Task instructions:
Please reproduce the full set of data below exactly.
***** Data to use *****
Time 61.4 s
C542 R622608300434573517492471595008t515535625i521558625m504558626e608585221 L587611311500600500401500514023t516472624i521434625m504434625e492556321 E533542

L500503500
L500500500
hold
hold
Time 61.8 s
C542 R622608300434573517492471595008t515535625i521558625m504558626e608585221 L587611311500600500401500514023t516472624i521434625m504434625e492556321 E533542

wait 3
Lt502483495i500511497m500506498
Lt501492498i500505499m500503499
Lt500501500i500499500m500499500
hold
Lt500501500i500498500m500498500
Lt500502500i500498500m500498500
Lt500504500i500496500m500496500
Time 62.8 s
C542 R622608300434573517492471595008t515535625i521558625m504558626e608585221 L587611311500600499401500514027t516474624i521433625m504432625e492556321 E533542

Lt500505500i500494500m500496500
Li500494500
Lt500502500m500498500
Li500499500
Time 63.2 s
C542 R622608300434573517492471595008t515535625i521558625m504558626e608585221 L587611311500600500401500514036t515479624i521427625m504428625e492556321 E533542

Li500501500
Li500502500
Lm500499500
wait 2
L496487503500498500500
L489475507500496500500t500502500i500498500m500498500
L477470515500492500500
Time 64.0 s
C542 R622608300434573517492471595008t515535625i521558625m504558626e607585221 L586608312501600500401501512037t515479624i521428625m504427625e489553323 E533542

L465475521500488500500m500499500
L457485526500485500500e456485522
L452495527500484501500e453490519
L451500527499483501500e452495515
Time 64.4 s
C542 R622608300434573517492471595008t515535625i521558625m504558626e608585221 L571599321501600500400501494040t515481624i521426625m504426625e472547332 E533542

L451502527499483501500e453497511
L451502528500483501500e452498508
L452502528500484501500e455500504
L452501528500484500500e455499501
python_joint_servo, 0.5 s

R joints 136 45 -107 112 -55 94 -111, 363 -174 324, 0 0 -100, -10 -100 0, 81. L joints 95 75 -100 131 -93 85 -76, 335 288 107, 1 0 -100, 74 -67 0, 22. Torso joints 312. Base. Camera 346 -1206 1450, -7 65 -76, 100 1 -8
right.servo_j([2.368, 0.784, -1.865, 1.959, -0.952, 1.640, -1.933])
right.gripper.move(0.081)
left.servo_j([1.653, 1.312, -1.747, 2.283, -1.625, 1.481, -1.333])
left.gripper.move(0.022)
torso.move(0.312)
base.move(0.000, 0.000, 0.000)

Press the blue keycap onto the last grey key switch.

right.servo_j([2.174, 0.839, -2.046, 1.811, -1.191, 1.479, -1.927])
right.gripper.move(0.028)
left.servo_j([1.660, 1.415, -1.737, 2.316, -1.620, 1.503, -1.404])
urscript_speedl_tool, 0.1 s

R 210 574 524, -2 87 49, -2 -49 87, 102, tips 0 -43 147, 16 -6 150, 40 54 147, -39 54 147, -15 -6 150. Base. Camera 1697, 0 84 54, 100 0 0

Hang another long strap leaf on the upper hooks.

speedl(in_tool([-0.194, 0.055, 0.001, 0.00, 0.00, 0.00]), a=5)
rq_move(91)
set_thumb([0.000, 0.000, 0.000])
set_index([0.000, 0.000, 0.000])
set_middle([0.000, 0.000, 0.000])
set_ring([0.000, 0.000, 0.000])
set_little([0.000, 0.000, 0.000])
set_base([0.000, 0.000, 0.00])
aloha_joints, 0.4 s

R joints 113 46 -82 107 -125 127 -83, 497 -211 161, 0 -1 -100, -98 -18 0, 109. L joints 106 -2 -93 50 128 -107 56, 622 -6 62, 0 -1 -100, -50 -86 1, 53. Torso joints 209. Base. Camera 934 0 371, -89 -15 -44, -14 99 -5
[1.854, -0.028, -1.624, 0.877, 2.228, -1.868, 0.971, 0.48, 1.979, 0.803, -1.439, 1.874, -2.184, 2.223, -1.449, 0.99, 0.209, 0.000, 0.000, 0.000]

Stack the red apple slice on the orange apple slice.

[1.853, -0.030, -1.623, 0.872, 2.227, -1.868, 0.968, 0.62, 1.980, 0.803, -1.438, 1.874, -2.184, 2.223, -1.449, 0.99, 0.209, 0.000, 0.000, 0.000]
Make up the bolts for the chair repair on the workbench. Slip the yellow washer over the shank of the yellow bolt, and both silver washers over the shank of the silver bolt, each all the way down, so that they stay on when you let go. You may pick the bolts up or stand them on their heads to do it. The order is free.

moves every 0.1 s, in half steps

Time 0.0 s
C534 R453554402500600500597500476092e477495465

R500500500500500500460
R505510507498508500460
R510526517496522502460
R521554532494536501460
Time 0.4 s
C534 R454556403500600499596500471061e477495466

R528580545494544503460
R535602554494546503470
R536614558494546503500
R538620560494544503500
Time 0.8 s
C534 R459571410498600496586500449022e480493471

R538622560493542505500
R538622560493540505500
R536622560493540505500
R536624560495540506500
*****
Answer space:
Time 61.4 s
C542 R622608300434573517492471595008t515535625i521558625m504558626e608585221 L587611311500600500401500514023t516472624i521434625m504434625e492556321 E533542

L500503500
L500500500
hold
hold
Time 61.8 s
C542 R622608300434573517492471595008t515535625i521558625m504558626e608585221 L587611311500600500401500514023t516472624i521434625m504434625e492556321 E533542

wait 3
Lt502483495i500511497m500506498
Lt501492498i500505499m500503499
Lt500501500i500499500m500499500
hold
Lt500501500i500498500m500498500
Lt500502500i500498500m500498500
Lt500504500i500496500m500496500
Time 62.8 s
C542 R622608300434573517492471595008t515535625i521558625m504558626e608585221 L587611311500600499401500514027t516474624i521433625m504432625e492556321 E533542

Lt500505500i500494500m500496500
Li500494500
Lt500502500m500498500
Li500499500
Time 63.2 s
C542 R622608300434573517492471595008t515535625i521558625m504558626e608585221 L587611311500600500401500514036t515479624i521427625m504428625e492556321 E533542

Li500501500
Li500502500
Lm500499500
wait 2
L496487503500498500500
L489475507500496500500t500502500i500498500m500498500
L477470515500492500500
Time 64.0 s
C542 R622608300434573517492471595008t515535625i521558625m504558626e607585221 L586608312501600500401501512037t515479624i521428625m504427625e489553323 E533542

L465475521500488500500m500499500
L457485526500485500500e456485522
L452495527500484501500e453490519
L451500527499483501500e452495515
Time 64.4 s
C542 R622608300434573517492471595008t515535625i521558625m504558626e608585221 L571599321501600500400501494040t515481624i521426625m504426625e472547332 E533542

L451502527499483501500e453497511
L451502528500483501500e452498508
L452502528500484501500e455500504
L452501528500484500500e455499501
python_joint_servo, 0.5 s

R joints 136 45 -107 112 -55 94 -111, 363 -174 324, 0 0 -100, -10 -100 0, 81. L joints 95 75 -100 131 -93 85 -76, 335 288 107, 1 0 -100, 74 -67 0, 22. Torso joints 312. Base. Camera 346 -1206 1450, -7 65 -76, 100 1 -8
right.servo_j([2.368, 0.784, -1.865, 1.959, -0.952, 1.640, -1.933])
right.gripper.move(0.081)
left.servo_j([1.653, 1.312, -1.747, 2.283, -1.625, 1.481, -1.333])
left.gripper.move(0.022)
torso.move(0.312)
base.move(0.000, 0.000, 0.000)

Press the blue keycap onto the last grey key switch.

right.servo_j([2.174, 0.839, -2.046, 1.811, -1.191, 1.479, -1.927])
right.gripper.move(0.028)
left.servo_j([1.660, 1.415, -1.737, 2.316, -1.620, 1.503, -1.404])
urscript_speedl_tool, 0.1 s

R 210 574 524, -2 87 49, -2 -49 87, 102, tips 0 -43 147, 16 -6 150, 40 54 147, -39 54 147, -15 -6 150. Base. Camera 1697, 0 84 54, 100 0 0

Hang another long strap leaf on the upper hooks.

speedl(in_tool([-0.194, 0.055, 0.001, 0.00, 0.00, 0.00]), a=5)
rq_move(91)
set_thumb([0.000, 0.000, 0.000])
set_index([0.000, 0.000, 0.000])
set_middle([0.000, 0.000, 0.000])
set_ring([0.000, 0.000, 0.000])
set_little([0.000, 0.000, 0.000])
set_base([0.000, 0.000, 0.00])
aloha_joints, 0.4 s

R joints 113 46 -82 107 -125 127 -83, 497 -211 161, 0 -1 -100, -98 -18 0, 109. L joints 106 -2 -93 50 128 -107 56, 622 -6 62, 0 -1 -100, -50 -86 1, 53. Torso joints 209. Base. Camera 934 0 371, -89 -15 -44, -14 99 -5
[1.854, -0.028, -1.624, 0.877, 2.228, -1.868, 0.971, 0.48, 1.979, 0.803, -1.439, 1.874, -2.184, 2.223, -1.449, 0.99, 0.209, 0.000, 0.000, 0.000]

Stack the red apple slice on the orange apple slice.

[1.853, -0.030, -1.623, 0.872, 2.227, -1.868, 0.968, 0.62, 1.980, 0.803, -1.438, 1.874, -2.184, 2.223, -1.449, 0.99, 0.209, 0.000, 0.000, 0.000]
Make up the bolts for the chair repair on the workbench. Slip the yellow washer over the shank of the yellow bolt, and both silver washers over the shank of the silver bolt, each all the way down, so that they stay on when you let go. You may pick the bolts up or stand them on their heads to do it. The order is free.

moves every 0.1 s, in half steps

Time 0.0 s
C534 R453554402500600500597500476092e477495465

R500500500500500500460
R505510507498508500460
R510526517496522502460
R521554532494536501460
Time 0.4 s
C534 R454556403500600499596500471061e477495466

R528580545494544503460
R535602554494546503470
R536614558494546503500
R538620560494544503500
Time 0.8 s
C534 R459571410498600496586500449022e480493471

R538622560493542505500
R538622560493540505500
R536622560493540505500
R536624560495540506500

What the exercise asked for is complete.